Ravi decided he could no longer deal with his squirrel tail hair no more and had the most perfect shave in his life. it was the straightest damn hairline i’d ever seen. he found his dream barber, and 2 days later, i found my dream hairdresser. which makes our next haircuts really expensive!

a little history lesson about Amman: it was once called Rabbath Ammon or “Great City of the Ammonites” and was ruled by different peoples at different times, Assyria, Babylonia, the Ptolemies, the Seleucids, Rome and then the Umayyads.
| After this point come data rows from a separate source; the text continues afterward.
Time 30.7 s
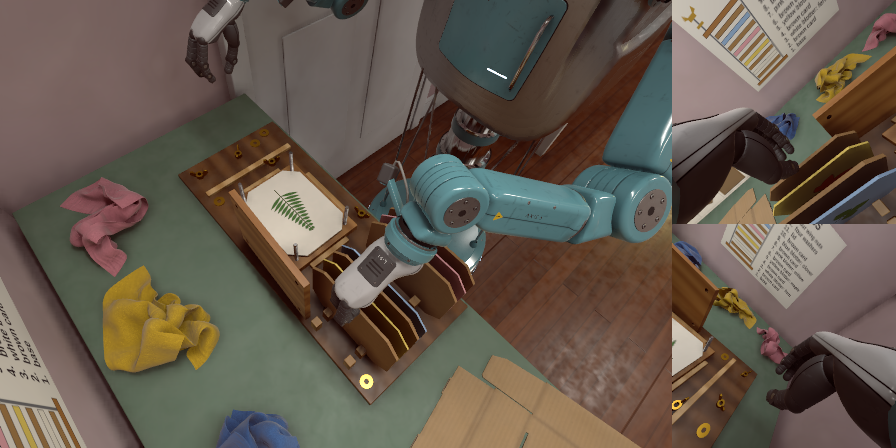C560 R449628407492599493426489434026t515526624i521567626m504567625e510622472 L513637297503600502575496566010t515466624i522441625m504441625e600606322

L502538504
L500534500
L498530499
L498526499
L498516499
Ptolemy II Philadelphus then renamed Amman “Philadelphia”.

jordan - amman 1

the next day, we rushed to Jabal al-Qala’a, the hill of the Citadel in Amman. the big plan was to finish sites in Amman before heading to Jerusalem. we were so psyched.

jordan - amman 2

the temple of Hercules/Heracles.

jordan - amman 3

jordan - amman 4

from up here, you get a pretty clear panorama of some parts of Amman. cradled in the middle of this modern day city is the Roman theatre, carved out of the mountain. it rises quite stubbornly, refusing to be forgotten in the smog of modernization.

jordan - amman 5

al-Qasr, part of the Umayyad dynasty. don’t have me notes with me, but i believe this is the dome, within the compound of the mosque. the original dome’s long gone, but restorers have replaced it with a wooden one.

jordan - amman 6

the Umayyad mosque.

jordan - amman 7

i could frolick here all day.

jordan - amman 8

must have been gorgeous back then!

the museum up here, while austere, is full of goodies. housed in a bungalow that feels more like a house, you’d find pieces excavated from the Middle Bronze and Iron ages to Hellenistic, Roman and Islamic ages. wish we had more time. in fact, had we known about how inefficient (and arrogant and rude!) the Israeli customs at the Allenby bridge would be, we’d have spent more time in this museum.

jordan - amman 9
we rushed downhill to the Roman theatre. this time, we passed on climbing the steep steps. i can almost hear Roman robes swishing and hurrying to their seats. despite being by a main road, the theatre was surprisingly quiet.

jordan - amman 10

the trademark of Philadelphia - an eye.

jordan - amman 11

and here’s Hercules/Heracles, or what’s left of him. crouching, broken, in a shaded corner, almost embarrassed to be found at less than half his heyday glory.

jordan - amman 12

and off we then rushed to Jerusalem, or so we thought. and that was the end of our 2nd day.